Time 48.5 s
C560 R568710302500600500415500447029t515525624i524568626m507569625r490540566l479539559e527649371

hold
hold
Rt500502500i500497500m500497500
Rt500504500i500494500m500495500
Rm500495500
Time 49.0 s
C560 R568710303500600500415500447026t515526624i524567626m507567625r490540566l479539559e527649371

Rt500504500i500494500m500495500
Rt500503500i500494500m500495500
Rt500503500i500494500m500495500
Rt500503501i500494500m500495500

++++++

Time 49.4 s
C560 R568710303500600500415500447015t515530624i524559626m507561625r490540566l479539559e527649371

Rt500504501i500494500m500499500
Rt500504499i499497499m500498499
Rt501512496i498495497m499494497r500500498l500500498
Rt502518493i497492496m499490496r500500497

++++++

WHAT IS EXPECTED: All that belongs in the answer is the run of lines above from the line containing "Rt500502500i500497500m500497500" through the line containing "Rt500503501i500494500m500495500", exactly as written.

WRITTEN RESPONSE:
Rt500502500i500497500m500497500
Rt500504500i500494500m500495500
Rm500495500
Time 49.0 s
C560 R568710303500600500415500447026t515526624i524567626m507567625r490540566l479539559e527649371

Rt500504500i500494500m500495500
Rt500503500i500494500m500495500
Rt500503500i500494500m500495500
Rt500503501i500494500m500495500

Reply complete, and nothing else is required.